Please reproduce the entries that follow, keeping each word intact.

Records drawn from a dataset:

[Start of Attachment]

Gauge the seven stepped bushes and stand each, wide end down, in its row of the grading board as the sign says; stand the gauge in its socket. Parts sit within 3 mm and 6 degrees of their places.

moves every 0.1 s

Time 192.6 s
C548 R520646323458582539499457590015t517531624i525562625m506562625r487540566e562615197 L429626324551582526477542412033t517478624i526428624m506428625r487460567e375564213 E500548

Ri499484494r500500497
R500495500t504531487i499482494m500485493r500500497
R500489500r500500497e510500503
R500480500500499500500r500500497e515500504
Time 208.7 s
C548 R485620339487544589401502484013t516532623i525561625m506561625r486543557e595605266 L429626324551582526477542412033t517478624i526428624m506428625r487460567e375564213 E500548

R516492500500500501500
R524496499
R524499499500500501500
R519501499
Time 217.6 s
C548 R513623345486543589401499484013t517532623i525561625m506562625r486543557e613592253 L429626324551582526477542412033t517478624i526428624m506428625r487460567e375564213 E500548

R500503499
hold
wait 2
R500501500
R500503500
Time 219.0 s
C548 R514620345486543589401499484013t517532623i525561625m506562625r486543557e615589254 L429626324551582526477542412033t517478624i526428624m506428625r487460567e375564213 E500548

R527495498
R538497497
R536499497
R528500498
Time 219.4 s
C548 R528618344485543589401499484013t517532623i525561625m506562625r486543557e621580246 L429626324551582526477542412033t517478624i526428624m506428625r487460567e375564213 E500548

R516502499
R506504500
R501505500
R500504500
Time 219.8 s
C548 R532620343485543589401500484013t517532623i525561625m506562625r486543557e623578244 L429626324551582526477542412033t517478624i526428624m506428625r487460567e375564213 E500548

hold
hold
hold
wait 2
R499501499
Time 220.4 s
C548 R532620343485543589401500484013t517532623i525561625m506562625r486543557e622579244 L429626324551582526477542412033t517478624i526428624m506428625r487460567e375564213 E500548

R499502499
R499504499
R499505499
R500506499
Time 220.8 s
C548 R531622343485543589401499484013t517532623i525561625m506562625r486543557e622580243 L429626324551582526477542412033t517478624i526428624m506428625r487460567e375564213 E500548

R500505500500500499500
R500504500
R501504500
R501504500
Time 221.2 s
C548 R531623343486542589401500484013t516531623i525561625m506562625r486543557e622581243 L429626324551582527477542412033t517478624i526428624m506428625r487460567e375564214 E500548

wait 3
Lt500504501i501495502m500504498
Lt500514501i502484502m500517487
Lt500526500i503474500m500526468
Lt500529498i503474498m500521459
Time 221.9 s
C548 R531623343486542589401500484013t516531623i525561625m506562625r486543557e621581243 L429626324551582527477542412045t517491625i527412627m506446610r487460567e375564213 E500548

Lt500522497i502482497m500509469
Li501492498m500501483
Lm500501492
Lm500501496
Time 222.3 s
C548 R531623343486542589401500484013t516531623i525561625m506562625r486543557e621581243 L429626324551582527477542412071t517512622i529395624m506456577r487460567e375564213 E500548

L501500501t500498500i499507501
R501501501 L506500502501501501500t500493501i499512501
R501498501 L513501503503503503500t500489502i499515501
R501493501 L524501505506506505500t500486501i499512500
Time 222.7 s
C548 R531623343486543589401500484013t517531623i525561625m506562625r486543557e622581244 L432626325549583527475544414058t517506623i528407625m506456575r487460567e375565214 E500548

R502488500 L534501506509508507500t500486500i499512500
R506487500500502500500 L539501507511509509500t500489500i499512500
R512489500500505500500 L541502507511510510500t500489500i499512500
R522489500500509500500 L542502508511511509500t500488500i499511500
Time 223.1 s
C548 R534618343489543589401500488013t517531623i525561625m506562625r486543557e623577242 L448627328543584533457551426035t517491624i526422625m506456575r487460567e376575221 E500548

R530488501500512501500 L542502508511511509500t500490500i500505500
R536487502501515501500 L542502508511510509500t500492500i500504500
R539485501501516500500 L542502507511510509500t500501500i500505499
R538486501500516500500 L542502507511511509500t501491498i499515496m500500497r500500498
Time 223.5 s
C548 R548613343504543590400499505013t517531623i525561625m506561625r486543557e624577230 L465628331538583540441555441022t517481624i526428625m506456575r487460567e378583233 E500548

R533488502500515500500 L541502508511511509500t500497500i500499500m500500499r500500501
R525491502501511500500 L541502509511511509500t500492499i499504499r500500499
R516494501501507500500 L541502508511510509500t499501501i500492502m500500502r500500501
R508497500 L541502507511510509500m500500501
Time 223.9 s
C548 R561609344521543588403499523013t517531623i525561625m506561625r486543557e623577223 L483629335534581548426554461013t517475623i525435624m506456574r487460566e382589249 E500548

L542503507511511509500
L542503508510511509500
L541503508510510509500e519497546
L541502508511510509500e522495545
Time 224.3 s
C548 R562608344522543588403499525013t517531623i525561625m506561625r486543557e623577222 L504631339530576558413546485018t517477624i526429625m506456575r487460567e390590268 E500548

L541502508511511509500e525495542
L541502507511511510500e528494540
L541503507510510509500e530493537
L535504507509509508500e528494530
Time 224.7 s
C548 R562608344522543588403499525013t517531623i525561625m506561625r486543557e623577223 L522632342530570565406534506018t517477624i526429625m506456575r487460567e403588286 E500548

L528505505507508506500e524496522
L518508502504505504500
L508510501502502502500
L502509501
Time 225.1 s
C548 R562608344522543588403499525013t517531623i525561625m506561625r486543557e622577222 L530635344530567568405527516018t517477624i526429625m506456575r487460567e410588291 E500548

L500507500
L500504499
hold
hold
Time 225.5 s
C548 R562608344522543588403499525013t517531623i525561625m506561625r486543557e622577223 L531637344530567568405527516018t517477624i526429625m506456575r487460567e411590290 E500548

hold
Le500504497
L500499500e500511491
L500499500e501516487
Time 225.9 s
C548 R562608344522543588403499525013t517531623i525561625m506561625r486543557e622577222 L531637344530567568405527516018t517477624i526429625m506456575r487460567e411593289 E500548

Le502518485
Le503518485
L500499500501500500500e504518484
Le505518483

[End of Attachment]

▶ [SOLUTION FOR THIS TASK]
Gauge the seven stepped bushes and stand each, wide end down, in its row of the grading board as the sign says; stand the gauge in its socket. Parts sit within 3 mm and 6 degrees of their places.

moves every 0.1 s

Time 192.6 s
C548 R520646323458582539499457590015t517531624i525562625m506562625r487540566e562615197 L429626324551582526477542412033t517478624i526428624m506428625r487460567e375564213 E500548

Ri499484494r500500497
R500495500t504531487i499482494m500485493r500500497
R500489500r500500497e510500503
R500480500500499500500r500500497e515500504
Time 208.7 s
C548 R485620339487544589401502484013t516532623i525561625m506561625r486543557e595605266 L429626324551582526477542412033t517478624i526428624m506428625r487460567e375564213 E500548

R516492500500500501500
R524496499
R524499499500500501500
R519501499
Time 217.6 s
C548 R513623345486543589401499484013t517532623i525561625m506562625r486543557e613592253 L429626324551582526477542412033t517478624i526428624m506428625r487460567e375564213 E500548

R500503499
hold
wait 2
R500501500
R500503500
Time 219.0 s
C548 R514620345486543589401499484013t517532623i525561625m506562625r486543557e615589254 L429626324551582526477542412033t517478624i526428624m506428625r487460567e375564213 E500548

R527495498
R538497497
R536499497
R528500498
Time 219.4 s
C548 R528618344485543589401499484013t517532623i525561625m506562625r486543557e621580246 L429626324551582526477542412033t517478624i526428624m506428625r487460567e375564213 E500548

R516502499
R506504500
R501505500
R500504500
Time 219.8 s
C548 R532620343485543589401500484013t517532623i525561625m506562625r486543557e623578244 L429626324551582526477542412033t517478624i526428624m506428625r487460567e375564213 E500548

hold
hold
hold
wait 2
R499501499
Time 220.4 s
C548 R532620343485543589401500484013t517532623i525561625m506562625r486543557e622579244 L429626324551582526477542412033t517478624i526428624m506428625r487460567e375564213 E500548

R499502499
R499504499
R499505499
R500506499
Time 220.8 s
C548 R531622343485543589401499484013t517532623i525561625m506562625r486543557e622580243 L429626324551582526477542412033t517478624i526428624m506428625r487460567e375564213 E500548

R500505500500500499500
R500504500
R501504500
R501504500
Time 221.2 s
C548 R531623343486542589401500484013t516531623i525561625m506562625r486543557e622581243 L429626324551582527477542412033t517478624i526428624m506428625r487460567e375564214 E500548

wait 3
Lt500504501i501495502m500504498
Lt500514501i502484502m500517487
Lt500526500i503474500m500526468
Lt500529498i503474498m500521459
Time 221.9 s
C548 R531623343486542589401500484013t516531623i525561625m506562625r486543557e621581243 L429626324551582527477542412045t517491625i527412627m506446610r487460567e375564213 E500548

Lt500522497i502482497m500509469
Li501492498m500501483
Lm500501492
Lm500501496
Time 222.3 s
C548 R531623343486542589401500484013t516531623i525561625m506562625r486543557e621581243 L429626324551582527477542412071t517512622i529395624m506456577r487460567e375564213 E500548

L501500501t500498500i499507501
R501501501 L506500502501501501500t500493501i499512501
R501498501 L513501503503503503500t500489502i499515501
R501493501 L524501505506506505500t500486501i499512500
Time 222.7 s
C548 R531623343486543589401500484013t517531623i525561625m506562625r486543557e622581244 L432626325549583527475544414058t517506623i528407625m506456575r487460567e375565214 E500548

R502488500 L534501506509508507500t500486500i499512500
R506487500500502500500 L539501507511509509500t500489500i499512500
R512489500500505500500 L541502507511510510500t500489500i499512500
R522489500500509500500 L542502508511511509500t500488500i499511500
Time 223.1 s
C548 R534618343489543589401500488013t517531623i525561625m506562625r486543557e623577242 L448627328543584533457551426035t517491624i526422625m506456575r487460567e376575221 E500548

R530488501500512501500 L542502508511511509500t500490500i500505500
R536487502501515501500 L542502508511510509500t500492500i500504500
R539485501501516500500 L542502507511510509500t500501500i500505499
R538486501500516500500 L542502507511511509500t501491498i499515496m500500497r500500498
Time 223.5 s
C548 R548613343504543590400499505013t517531623i525561625m506561625r486543557e624577230 L465628331538583540441555441022t517481624i526428625m506456575r487460567e378583233 E500548

R533488502500515500500 L541502508511511509500t500497500i500499500m500500499r500500501
R525491502501511500500 L541502509511511509500t500492499i499504499r500500499
R516494501501507500500 L541502508511510509500t499501501i500492502m500500502r500500501
R508497500 L541502507511510509500m500500501
Time 223.9 s
C548 R561609344521543588403499523013t517531623i525561625m506561625r486543557e623577223 L483629335534581548426554461013t517475623i525435624m506456574r487460566e382589249 E500548

L542503507511511509500
L542503508510511509500
L541503508510510509500e519497546
L541502508511510509500e522495545
Time 224.3 s
C548 R562608344522543588403499525013t517531623i525561625m506561625r486543557e623577222 L504631339530576558413546485018t517477624i526429625m506456575r487460567e390590268 E500548

L541502508511511509500e525495542
L541502507511511510500e528494540
L541503507510510509500e530493537
L535504507509509508500e528494530
Time 224.7 s
C548 R562608344522543588403499525013t517531623i525561625m506561625r486543557e623577223 L522632342530570565406534506018t517477624i526429625m506456575r487460567e403588286 E500548

L528505505507508506500e524496522
L518508502504505504500
L508510501502502502500
L502509501
Time 225.1 s
C548 R562608344522543588403499525013t517531623i525561625m506561625r486543557e622577222 L530635344530567568405527516018t517477624i526429625m506456575r487460567e410588291 E500548

L500507500
L500504499
hold
hold
Time 225.5 s
C548 R562608344522543588403499525013t517531623i525561625m506561625r486543557e622577223 L531637344530567568405527516018t517477624i526429625m506456575r487460567e411590290 E500548

hold
Le500504497
L500499500e500511491
L500499500e501516487
Time 225.9 s
C548 R562608344522543588403499525013t517531623i525561625m506561625r486543557e622577222 L531637344530567568405527516018t517477624i526429625m506456575r487460567e411593289 E500548

Le502518485
Le503518485
L500499500501500500500e504518484
Le505518483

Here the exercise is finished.